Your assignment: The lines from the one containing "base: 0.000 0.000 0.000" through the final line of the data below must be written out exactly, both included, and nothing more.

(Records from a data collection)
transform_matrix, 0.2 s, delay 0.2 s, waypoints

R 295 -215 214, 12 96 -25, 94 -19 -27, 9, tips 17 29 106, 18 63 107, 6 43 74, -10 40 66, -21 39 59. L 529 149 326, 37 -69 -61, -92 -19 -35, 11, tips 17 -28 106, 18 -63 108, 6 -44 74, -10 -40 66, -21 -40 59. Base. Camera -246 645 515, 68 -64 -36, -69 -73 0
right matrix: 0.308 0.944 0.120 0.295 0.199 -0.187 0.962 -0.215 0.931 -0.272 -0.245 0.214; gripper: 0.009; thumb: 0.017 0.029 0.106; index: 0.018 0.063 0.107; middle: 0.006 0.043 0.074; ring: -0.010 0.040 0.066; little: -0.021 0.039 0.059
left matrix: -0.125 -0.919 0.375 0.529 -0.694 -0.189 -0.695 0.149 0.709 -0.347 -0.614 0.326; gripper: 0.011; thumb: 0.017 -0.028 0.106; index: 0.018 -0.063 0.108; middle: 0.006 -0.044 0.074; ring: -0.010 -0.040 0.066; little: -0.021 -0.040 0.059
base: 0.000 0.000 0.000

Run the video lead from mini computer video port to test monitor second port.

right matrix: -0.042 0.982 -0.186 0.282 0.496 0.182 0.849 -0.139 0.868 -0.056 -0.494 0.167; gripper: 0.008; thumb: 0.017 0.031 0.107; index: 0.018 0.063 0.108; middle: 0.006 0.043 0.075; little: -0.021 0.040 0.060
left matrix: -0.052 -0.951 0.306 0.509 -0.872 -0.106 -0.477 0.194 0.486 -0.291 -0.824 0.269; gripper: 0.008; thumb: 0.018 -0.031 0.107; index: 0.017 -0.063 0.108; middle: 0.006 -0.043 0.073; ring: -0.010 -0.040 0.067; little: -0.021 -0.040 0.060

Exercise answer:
base: 0.000 0.000 0.000

Run the video lead from mini computer video port to test monitor second port.

right matrix: -0.042 0.982 -0.186 0.282 0.496 0.182 0.849 -0.139 0.868 -0.056 -0.494 0.167; gripper: 0.008; thumb: 0.017 0.031 0.107; index: 0.018 0.063 0.108; middle: 0.006 0.043 0.075; little: -0.021 0.040 0.060
left matrix: -0.052 -0.951 0.306 0.509 -0.872 -0.106 -0.477 0.194 0.486 -0.291 -0.824 0.269; gripper: 0.008; thumb: 0.018 -0.031 0.107; index: 0.017 -0.063 0.108; middle: 0.006 -0.043 0.073; ring: -0.010 -0.040 0.067; little: -0.021 -0.040 0.060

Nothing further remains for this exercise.